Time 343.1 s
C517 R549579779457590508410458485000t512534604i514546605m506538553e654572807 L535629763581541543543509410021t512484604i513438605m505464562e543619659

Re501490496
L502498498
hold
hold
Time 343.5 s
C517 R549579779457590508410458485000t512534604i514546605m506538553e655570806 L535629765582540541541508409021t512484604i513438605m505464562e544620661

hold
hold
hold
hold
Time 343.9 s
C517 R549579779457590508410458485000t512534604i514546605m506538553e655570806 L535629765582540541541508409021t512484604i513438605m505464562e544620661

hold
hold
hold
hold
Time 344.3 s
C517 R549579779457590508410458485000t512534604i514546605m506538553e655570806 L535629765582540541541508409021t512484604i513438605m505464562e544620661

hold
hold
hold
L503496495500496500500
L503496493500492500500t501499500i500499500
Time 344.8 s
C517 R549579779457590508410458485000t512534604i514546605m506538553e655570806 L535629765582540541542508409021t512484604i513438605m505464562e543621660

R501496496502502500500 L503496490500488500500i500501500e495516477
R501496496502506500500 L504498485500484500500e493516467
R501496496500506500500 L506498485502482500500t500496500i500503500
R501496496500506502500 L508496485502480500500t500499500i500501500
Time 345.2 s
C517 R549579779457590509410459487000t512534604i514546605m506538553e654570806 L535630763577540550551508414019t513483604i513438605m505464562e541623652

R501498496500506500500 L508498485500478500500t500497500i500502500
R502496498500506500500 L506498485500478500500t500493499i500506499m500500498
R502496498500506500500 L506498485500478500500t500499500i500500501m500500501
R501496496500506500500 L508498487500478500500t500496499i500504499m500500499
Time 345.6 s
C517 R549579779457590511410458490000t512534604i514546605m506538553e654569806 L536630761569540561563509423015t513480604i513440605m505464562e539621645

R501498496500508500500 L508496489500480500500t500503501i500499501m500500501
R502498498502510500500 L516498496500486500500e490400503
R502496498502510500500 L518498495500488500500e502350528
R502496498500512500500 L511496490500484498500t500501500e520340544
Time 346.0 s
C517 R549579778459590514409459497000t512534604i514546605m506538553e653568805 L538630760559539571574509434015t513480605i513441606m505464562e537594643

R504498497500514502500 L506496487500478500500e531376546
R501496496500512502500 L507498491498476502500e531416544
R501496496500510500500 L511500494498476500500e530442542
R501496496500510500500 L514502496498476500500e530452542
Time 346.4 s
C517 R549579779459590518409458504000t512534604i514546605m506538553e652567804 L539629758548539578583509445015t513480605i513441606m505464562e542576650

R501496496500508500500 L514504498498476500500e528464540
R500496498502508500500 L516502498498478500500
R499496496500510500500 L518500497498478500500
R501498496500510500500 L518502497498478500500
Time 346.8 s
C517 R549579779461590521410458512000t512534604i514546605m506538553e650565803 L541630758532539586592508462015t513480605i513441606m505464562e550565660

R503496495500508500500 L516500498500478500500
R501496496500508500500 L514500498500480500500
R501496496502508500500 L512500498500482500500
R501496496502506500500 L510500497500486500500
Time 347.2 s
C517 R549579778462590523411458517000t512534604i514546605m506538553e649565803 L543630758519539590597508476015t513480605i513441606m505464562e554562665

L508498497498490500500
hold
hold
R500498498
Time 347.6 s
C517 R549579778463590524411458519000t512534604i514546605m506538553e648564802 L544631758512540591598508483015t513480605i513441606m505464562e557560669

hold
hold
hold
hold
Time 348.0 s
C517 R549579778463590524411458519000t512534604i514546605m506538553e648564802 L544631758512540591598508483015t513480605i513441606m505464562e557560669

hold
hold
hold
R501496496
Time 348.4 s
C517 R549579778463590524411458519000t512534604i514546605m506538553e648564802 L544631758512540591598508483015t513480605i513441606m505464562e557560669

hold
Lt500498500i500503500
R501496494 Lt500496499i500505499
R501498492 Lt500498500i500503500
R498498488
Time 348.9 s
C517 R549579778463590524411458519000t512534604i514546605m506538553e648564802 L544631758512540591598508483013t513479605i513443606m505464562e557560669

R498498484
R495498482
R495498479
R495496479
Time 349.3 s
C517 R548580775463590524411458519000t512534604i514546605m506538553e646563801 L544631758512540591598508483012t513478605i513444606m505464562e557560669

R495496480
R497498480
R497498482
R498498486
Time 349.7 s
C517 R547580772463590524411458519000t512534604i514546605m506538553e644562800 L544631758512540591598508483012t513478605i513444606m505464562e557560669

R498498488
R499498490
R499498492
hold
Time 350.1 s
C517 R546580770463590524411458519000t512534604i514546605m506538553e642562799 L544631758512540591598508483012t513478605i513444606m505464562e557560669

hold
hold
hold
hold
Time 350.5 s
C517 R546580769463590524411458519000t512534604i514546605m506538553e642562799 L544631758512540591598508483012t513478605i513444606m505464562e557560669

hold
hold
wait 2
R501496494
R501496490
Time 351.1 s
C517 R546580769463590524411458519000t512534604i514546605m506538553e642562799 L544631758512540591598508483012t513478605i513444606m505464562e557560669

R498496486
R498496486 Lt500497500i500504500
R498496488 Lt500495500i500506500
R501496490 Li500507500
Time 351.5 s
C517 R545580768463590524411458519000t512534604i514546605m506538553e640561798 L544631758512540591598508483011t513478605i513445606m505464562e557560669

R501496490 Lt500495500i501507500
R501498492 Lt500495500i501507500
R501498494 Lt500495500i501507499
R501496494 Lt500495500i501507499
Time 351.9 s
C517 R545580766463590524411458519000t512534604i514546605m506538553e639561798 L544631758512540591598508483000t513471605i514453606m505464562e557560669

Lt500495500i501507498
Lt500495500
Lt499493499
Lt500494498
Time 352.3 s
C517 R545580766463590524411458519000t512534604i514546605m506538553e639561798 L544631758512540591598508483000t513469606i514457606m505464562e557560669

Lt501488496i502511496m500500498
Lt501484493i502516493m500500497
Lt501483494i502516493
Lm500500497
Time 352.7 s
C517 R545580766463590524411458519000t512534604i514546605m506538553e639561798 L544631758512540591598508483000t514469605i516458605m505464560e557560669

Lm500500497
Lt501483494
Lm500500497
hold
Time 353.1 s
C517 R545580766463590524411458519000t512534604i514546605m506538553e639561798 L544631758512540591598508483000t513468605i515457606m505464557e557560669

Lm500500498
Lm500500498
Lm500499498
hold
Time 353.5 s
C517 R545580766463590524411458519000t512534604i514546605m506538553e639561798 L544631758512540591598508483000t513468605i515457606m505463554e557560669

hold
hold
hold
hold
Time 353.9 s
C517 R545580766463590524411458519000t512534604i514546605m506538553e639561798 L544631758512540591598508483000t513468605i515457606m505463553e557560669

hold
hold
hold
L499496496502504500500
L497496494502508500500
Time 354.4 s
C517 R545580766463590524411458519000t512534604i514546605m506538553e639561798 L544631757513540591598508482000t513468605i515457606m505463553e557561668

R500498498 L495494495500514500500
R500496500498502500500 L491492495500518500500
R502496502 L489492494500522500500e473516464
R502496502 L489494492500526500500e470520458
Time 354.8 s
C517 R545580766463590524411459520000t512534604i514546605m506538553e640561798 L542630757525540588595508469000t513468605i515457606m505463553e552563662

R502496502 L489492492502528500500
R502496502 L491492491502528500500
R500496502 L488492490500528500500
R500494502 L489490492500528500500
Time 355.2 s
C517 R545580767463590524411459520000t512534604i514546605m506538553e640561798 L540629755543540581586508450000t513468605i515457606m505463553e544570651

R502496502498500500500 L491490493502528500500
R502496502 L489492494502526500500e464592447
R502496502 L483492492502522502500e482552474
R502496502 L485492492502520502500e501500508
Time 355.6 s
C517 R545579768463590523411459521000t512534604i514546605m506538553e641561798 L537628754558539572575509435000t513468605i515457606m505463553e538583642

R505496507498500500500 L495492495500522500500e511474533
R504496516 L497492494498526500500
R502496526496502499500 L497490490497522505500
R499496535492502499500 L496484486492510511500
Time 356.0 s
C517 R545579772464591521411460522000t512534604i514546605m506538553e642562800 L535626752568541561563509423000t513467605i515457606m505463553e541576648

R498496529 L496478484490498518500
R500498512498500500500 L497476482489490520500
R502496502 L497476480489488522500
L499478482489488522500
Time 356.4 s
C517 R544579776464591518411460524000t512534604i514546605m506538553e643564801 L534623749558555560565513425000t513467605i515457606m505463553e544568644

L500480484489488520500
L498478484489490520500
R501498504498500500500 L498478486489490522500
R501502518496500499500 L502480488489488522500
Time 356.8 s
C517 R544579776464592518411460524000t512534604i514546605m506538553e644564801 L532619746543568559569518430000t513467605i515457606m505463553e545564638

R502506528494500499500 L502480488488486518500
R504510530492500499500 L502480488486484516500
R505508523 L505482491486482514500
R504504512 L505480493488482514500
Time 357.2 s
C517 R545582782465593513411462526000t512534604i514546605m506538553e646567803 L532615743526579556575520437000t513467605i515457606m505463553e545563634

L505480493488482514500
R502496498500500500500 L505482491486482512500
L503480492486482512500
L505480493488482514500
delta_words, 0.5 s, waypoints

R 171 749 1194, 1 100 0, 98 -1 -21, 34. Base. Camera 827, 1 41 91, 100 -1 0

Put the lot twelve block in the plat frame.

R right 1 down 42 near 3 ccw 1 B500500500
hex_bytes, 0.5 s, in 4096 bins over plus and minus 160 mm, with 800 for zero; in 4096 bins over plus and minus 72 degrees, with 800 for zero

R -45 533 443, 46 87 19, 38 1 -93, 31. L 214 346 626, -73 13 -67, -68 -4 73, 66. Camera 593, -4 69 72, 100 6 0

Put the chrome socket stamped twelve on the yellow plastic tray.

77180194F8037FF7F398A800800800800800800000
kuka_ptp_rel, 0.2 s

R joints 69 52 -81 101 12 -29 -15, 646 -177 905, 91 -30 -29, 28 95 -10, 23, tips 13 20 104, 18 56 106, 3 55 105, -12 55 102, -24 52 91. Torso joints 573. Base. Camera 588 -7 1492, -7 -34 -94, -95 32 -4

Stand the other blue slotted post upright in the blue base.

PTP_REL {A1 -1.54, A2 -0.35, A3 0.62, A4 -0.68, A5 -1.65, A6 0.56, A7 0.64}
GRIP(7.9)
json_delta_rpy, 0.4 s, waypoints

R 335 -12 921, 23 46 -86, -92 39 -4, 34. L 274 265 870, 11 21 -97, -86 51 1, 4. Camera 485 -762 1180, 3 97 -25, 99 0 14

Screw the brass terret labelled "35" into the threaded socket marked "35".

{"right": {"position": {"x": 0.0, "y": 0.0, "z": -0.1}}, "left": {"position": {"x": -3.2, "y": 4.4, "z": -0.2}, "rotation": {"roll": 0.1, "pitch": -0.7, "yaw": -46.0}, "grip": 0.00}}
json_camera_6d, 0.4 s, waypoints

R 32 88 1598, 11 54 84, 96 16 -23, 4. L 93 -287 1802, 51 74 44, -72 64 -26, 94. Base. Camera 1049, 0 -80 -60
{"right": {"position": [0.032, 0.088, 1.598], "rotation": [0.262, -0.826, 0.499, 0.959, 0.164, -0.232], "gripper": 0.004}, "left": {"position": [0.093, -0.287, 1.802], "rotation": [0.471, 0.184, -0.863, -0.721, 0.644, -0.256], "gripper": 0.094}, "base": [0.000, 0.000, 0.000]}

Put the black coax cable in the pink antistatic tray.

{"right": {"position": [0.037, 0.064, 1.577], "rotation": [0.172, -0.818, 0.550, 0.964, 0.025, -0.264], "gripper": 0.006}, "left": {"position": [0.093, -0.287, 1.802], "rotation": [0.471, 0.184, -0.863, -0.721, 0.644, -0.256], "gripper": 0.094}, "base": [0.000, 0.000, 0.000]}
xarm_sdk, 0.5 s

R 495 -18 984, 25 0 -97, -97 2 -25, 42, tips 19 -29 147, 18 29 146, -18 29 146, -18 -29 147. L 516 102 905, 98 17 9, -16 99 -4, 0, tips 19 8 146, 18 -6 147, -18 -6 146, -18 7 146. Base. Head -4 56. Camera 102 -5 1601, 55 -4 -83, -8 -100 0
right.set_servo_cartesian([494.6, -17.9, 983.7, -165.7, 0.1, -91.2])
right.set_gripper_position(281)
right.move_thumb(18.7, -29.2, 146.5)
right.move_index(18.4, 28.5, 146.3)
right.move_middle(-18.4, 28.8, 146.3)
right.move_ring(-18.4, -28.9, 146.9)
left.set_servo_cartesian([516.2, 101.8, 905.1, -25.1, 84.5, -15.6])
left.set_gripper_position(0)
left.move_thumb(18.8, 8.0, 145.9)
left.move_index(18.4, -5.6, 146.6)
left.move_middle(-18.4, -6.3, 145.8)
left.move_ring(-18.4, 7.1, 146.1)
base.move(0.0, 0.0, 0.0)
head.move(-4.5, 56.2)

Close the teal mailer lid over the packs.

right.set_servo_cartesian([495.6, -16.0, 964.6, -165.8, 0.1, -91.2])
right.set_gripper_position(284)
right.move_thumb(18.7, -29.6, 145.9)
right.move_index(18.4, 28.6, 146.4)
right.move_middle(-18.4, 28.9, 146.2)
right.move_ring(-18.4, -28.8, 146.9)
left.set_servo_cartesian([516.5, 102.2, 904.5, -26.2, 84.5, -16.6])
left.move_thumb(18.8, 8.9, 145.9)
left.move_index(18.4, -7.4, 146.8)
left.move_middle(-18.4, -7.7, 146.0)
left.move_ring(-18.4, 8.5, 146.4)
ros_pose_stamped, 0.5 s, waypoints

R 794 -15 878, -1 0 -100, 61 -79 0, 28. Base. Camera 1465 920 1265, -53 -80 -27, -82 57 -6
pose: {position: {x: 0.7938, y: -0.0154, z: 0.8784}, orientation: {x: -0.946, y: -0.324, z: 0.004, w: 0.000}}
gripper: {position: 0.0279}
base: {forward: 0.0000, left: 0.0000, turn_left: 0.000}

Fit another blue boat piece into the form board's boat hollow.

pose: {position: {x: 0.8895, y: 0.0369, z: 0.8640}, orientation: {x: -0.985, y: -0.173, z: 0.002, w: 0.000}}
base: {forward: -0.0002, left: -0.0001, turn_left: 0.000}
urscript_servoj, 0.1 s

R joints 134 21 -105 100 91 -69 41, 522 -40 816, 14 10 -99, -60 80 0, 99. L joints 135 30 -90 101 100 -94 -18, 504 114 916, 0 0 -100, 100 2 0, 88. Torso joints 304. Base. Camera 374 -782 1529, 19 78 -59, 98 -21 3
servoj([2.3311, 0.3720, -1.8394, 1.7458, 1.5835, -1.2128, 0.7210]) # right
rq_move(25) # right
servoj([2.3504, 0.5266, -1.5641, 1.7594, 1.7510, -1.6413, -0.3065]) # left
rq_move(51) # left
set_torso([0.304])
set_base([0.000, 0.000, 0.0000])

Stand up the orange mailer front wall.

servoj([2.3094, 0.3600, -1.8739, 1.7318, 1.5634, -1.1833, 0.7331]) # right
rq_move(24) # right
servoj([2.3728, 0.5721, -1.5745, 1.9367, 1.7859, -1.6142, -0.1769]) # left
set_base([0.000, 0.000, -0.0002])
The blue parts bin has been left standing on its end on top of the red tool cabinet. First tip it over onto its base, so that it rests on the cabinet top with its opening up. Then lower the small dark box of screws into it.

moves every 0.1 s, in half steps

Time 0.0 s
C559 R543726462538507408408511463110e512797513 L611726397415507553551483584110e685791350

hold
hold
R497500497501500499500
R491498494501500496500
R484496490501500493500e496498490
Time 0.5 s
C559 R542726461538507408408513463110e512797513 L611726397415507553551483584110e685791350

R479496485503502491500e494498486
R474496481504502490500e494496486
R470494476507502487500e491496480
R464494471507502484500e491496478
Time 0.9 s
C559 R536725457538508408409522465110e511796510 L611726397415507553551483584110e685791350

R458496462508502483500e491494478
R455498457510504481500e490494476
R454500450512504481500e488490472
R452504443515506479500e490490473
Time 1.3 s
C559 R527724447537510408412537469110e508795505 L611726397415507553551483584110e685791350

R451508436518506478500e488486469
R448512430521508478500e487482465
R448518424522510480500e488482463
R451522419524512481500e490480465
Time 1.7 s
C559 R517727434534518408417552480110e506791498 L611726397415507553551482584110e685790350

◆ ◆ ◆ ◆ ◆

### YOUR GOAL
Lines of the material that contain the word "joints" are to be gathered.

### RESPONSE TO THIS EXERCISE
R joints 69 52 -81 101 12 -29 -15, 646 -177 905, 91 -30 -29, 28 95 -10, 23, tips 13 20 104, 18 56 106, 3 55 105, -12 55 102, -24 52 91. Torso joints 573. Base. Camera 588 -7 1492, -7 -34 -94, -95 32 -4
R joints 134 21 -105 100 91 -69 41, 522 -40 816, 14 10 -99, -60 80 0, 99. L joints 135 30 -90 101 100 -94 -18, 504 114 916, 0 0 -100, 100 2 0, 88. Torso joints 304. Base. Camera 374 -782 1529, 19 78 -59, 98 -21 3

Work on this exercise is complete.